I hope you all have wonderful Thanksgivings. Blessings on all of you, I'm very thankful we've had a chance to connect.



2 comments:

Thumper said...

3 hours to heat up a pre-cooked turkey? I can cook one in less time that that (well, a 10-12 pounder...I've never done anything bigger than that.)

We're not going to see family this year, either. Instead, we're going to a movie and having dinner at Denny's. Instead of scrambling to cook and do all those dishes (which, SUPRISE, falls onto me) I can relax and enjoy ebing with the guys.

The last couple years it was just the Spouse Thingy and I...I cooked and now I wonder WHY. I have a feeling this year will be much more enjoyable (for me, anyway!)

Happy Thanksigiving!

Esther Avila said...

Staying at home for a quiet Thanksgiving can be beautiful too.

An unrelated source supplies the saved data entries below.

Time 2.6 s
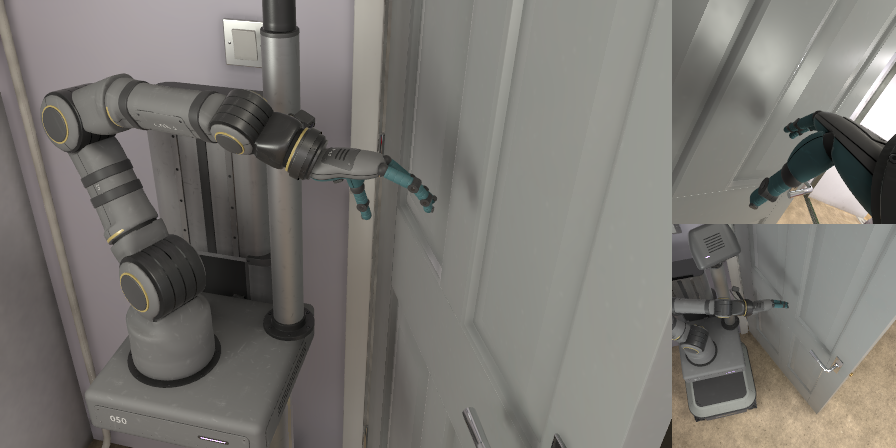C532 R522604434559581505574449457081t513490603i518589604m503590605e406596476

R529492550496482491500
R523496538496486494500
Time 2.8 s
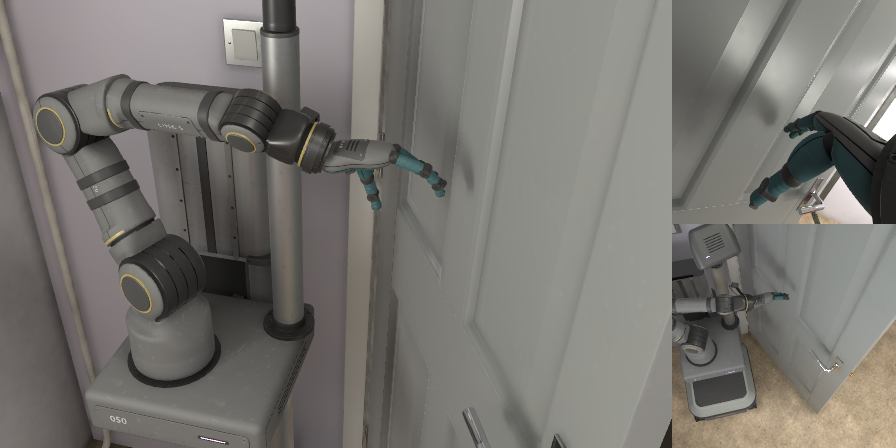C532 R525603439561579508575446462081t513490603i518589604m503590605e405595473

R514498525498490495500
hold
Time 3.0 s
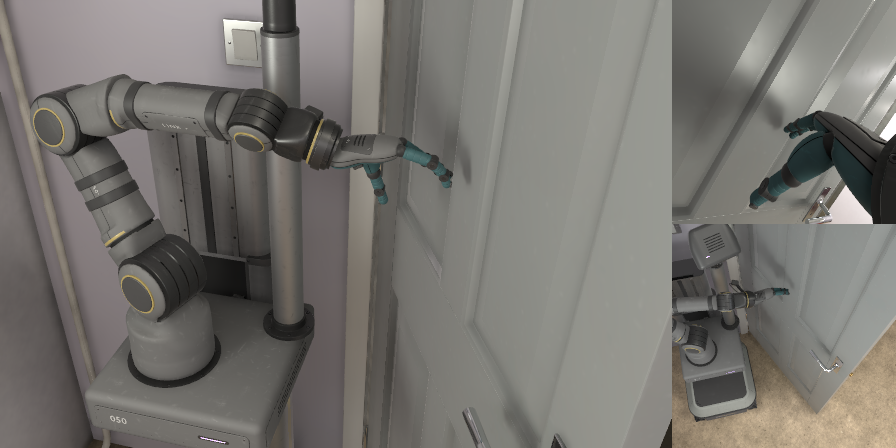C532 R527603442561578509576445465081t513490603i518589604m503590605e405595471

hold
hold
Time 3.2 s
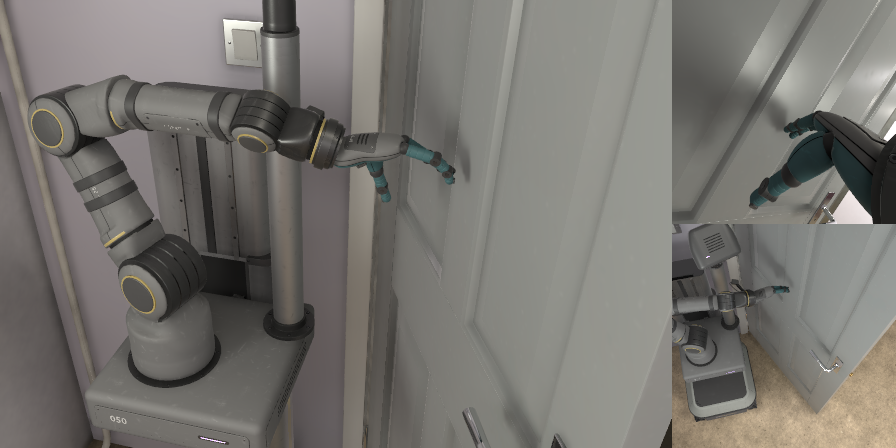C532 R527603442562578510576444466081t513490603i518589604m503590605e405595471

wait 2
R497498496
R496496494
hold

I know you'll think about family and miss them but you can also cherish what you have. I have always gone home for Thanksgiving (aka-mom's) but I remember one year when my daughter had just gotten over the chicken pox. Two sisters made such a stink about it (don't get them near my children) that we opted to not attend. We went to Sizzler's. It just wasn't the same. I would have rather been home -- just the three of us -- with a little turkey.
Happy Thanksgiving Dawno! I'm happy to see you're going through with TG dinner.